Aixa rodeó con ternura la cintura de su mamá y juntas se confundieron en un abrazo bailado, mientras la voz de Glenn Monroig y el piano de Frank Suárez se derramaban en sentimiento con la interpretación de la balada Sin tu cariño. Y el tiempo pareció detenerse…

Observándoles, descubrí a Normando Valentín -que fue el maestro de ceremonias- triste y cabizbajo. Me acerqué, noté las lágrimas en recordación de su madre y lo abracé con ese abrazo que sabemos dar quienes hemos perdido a nuestras mamás. Me enganché de su brazo y lo acompañé hasta el final, porque hay momentos que requieren solidaridad.

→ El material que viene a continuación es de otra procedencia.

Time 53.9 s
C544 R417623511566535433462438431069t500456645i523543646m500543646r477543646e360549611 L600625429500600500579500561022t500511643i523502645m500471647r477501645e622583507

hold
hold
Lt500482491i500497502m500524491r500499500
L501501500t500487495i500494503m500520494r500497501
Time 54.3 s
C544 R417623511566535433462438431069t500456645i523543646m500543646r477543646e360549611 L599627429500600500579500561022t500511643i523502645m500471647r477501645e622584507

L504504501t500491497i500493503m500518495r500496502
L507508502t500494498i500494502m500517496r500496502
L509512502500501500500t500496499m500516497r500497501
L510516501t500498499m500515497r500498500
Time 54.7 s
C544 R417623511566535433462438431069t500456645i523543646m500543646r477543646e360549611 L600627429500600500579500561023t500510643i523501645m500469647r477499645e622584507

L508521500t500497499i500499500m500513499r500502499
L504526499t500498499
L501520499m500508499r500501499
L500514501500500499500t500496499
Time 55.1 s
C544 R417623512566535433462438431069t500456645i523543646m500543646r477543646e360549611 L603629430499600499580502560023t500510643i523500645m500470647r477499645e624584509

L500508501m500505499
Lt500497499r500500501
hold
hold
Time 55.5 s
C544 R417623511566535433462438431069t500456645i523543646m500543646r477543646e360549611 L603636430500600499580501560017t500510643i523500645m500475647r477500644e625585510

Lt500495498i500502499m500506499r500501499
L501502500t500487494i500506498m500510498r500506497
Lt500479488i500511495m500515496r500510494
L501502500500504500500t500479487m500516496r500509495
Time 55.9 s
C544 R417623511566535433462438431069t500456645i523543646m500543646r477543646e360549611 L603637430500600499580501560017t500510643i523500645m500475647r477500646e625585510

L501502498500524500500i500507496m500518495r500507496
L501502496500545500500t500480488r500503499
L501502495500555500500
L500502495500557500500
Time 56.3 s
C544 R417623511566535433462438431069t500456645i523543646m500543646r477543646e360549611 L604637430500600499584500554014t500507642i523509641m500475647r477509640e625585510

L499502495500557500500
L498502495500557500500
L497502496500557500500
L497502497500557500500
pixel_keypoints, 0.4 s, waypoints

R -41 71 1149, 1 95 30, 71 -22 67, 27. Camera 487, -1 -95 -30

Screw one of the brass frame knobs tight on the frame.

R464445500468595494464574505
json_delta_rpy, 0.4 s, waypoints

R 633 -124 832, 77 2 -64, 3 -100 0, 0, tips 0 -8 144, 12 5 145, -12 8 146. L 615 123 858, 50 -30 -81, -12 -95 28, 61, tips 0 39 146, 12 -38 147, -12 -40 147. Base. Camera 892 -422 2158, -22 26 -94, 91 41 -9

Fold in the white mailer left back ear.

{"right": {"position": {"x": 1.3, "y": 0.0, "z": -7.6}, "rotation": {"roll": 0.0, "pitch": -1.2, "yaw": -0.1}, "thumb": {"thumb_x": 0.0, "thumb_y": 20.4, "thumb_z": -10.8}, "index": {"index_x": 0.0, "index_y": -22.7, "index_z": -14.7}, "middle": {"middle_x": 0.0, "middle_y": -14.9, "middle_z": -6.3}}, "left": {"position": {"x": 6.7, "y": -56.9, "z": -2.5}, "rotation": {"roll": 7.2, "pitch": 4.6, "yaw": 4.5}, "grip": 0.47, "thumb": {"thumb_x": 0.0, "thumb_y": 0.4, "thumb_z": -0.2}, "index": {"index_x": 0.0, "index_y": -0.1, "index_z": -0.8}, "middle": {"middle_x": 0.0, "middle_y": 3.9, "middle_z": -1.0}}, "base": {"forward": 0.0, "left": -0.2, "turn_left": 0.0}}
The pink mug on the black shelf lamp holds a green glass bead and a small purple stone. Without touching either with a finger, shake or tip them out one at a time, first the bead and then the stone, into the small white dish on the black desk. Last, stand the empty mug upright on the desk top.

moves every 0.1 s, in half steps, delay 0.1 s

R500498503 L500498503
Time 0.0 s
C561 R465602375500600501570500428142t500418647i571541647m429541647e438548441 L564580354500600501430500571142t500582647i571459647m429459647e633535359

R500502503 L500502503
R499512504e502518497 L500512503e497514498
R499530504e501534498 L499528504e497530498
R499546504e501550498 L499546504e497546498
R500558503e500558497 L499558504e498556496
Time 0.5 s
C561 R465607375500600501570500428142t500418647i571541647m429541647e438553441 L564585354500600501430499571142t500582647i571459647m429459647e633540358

Fue una boda hermosa, un junte de emociones que a todos nos hacía falta para zarandear el espíritu en estos tiempos pandémicos, en los que enfrentamos un virus, sus variantes, nos despertamos con noticias trágicas y encaramos situaciones nefastas.

Aixa estaba preciosa en ese vestido con detalles de encajes y velo de mantilla que tanto deseó llevar al oficializar su unión matrimonial con el compañero con quien ha compartido vida durante catorce años. Mario guapísimo, de gris oscuro y lazo negro, flanqueado por sus gemelos Lorenzo y Leonardo y su hija Paola Sofía en esa ceremonia celebrada al aire libre, bajo un techo de árboles cuyas ramas se entrelazaban en el tope, dejando unos pequeños espacios al descubierto por los que se colaba un cielo espléndidamente azul.

Maravillosamente conmovedor para los corazones allí reunidos -y quienes asistieron a través de la pantalla del televisor- presenciar esa muestra de amor y respeto. La voz de Mario se quebraba al pronunciar los votos matrimoniales y Aixa, atenta y con ojos de enamorada, le devolvía una mirada profunda y cristalina. Nosotros en silencio total, contemplando embelesados esa reafirmación de dos seres que se han amado, se aman y se amarán “en las alegrías y en las penas, en la salud y en la enfermedad, todos los días de su vida”.

Sin proponérselo, Aixa y Mario se convirtieron en un rayito de luz que nos recordó la fuerza del sentimiento más puro y perfecto, ese que nos sostiene en tiempos oscuros y que en las alegrías nos hace vibrar. Hubo infinidad de momentos especiales durante la celebración. Sin embargo, ese instante en el que Aixa bailó con la mujer más importante de su universo se alzó como el más mágico e impresionante.

Mientras se movían con suavidad por la pista de baile iluminada, Aixa secaba con delicadeza las lágrimas que fueron apareciendo en el rostro de su mamá. Y Carmen, con esa mirada dulce que nos nace a las madres, se perdía entre los ojos de esa hija que parió y crió para que fuera la mujer que es hoy y a quien todavía lleva de la mano por la vida, porque para las madres, nuestras hijas siempre serán nuestras niñas. Imposible para los presentes, incluyéndome, no llorar, no recordar a nuestras madres ausentes y envidiar -con envidia buena y bonita- ese baile con mamá.

Quizás usted que me lee sea de los que ha cuestionado por qué decidieron casarse luego de convivir durante catorce años. Pues, sepa que porque sí. Porque deseaban hacerlo. Porque se lo merecen. Punto. O quizás critique que escriba sobre esta boda si ya transcurrió una semana del enlace. Pues, sepa que a las mujeres nos hace falta encaramarnos en los tacos y a los hombres enchaquetarse -y lo digo en sentido figurado- para salir de la modorra, de ese sopor social intenso que nos arropa y nos consume hasta las ganas de reír.

Había que descansar del drama diario que nos golpea y salir a celebrar EL AMOR. ¡Sí, a celebrar!